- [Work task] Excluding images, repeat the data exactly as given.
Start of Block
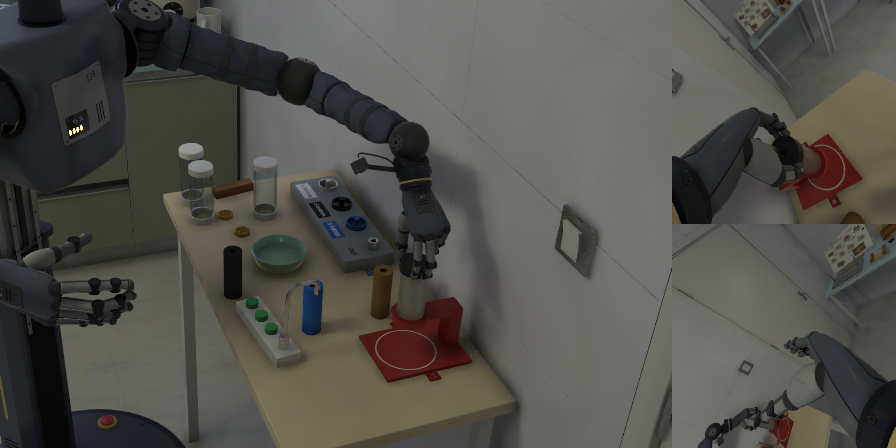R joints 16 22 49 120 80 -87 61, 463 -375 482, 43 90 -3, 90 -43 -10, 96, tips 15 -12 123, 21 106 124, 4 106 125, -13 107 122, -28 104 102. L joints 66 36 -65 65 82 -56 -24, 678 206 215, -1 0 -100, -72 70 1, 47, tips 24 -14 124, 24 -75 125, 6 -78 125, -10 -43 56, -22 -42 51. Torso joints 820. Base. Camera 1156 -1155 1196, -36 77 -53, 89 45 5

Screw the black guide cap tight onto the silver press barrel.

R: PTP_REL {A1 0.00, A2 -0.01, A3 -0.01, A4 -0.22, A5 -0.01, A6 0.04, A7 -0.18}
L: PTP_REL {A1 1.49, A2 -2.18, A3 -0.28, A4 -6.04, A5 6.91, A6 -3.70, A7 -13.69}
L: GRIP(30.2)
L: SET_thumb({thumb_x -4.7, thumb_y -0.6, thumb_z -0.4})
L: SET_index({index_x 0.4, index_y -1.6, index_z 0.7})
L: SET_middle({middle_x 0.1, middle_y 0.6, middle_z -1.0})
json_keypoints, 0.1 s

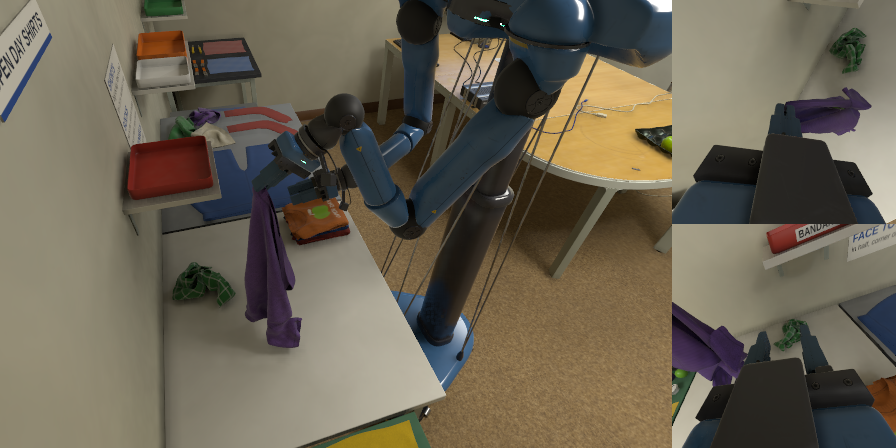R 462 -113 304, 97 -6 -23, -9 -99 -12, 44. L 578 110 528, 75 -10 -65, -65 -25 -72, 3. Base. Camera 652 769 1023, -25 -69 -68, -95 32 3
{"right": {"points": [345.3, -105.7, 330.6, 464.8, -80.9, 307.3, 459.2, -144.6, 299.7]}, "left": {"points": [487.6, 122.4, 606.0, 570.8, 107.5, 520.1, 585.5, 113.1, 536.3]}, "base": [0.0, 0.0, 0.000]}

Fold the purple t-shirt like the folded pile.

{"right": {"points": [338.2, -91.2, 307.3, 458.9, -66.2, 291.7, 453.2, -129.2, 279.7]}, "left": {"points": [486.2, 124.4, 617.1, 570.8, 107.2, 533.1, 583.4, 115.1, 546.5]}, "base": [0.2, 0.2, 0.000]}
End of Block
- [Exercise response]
R joints 16 22 49 120 80 -87 61, 463 -375 482, 43 90 -3, 90 -43 -10, 96, tips 15 -12 123, 21 106 124, 4 106 125, -13 107 122, -28 104 102. L joints 66 36 -65 65 82 -56 -24, 678 206 215, -1 0 -100, -72 70 1, 47, tips 24 -14 124, 24 -75 125, 6 -78 125, -10 -43 56, -22 -42 51. Torso joints 820. Base. Camera 1156 -1155 1196, -36 77 -53, 89 45 5

Screw the black guide cap tight onto the silver press barrel.

R: PTP_REL {A1 0.00, A2 -0.01, A3 -0.01, A4 -0.22, A5 -0.01, A6 0.04, A7 -0.18}
L: PTP_REL {A1 1.49, A2 -2.18, A3 -0.28, A4 -6.04, A5 6.91, A6 -3.70, A7 -13.69}
L: GRIP(30.2)
L: SET_thumb({thumb_x -4.7, thumb_y -0.6, thumb_z -0.4})
L: SET_index({index_x 0.4, index_y -1.6, index_z 0.7})
L: SET_middle({middle_x 0.1, middle_y 0.6, middle_z -1.0})
json_keypoints, 0.1 s

R 462 -113 304, 97 -6 -23, -9 -99 -12, 44. L 578 110 528, 75 -10 -65, -65 -25 -72, 3. Base. Camera 652 769 1023, -25 -69 -68, -95 32 3
{"right": {"points": [345.3, -105.7, 330.6, 464.8, -80.9, 307.3, 459.2, -144.6, 299.7]}, "left": {"points": [487.6, 122.4, 606.0, 570.8, 107.5, 520.1, 585.5, 113.1, 536.3]}, "base": [0.0, 0.0, 0.000]}

Fold the purple t-shirt like the folded pile.

{"right": {"points": [338.2, -91.2, 307.3, 458.9, -66.2, 291.7, 453.2, -129.2, 279.7]}, "left": {"points": [486.2, 124.4, 617.1, 570.8, 107.2, 533.1, 583.4, 115.1, 546.5]}, "base": [0.2, 0.2, 0.000]}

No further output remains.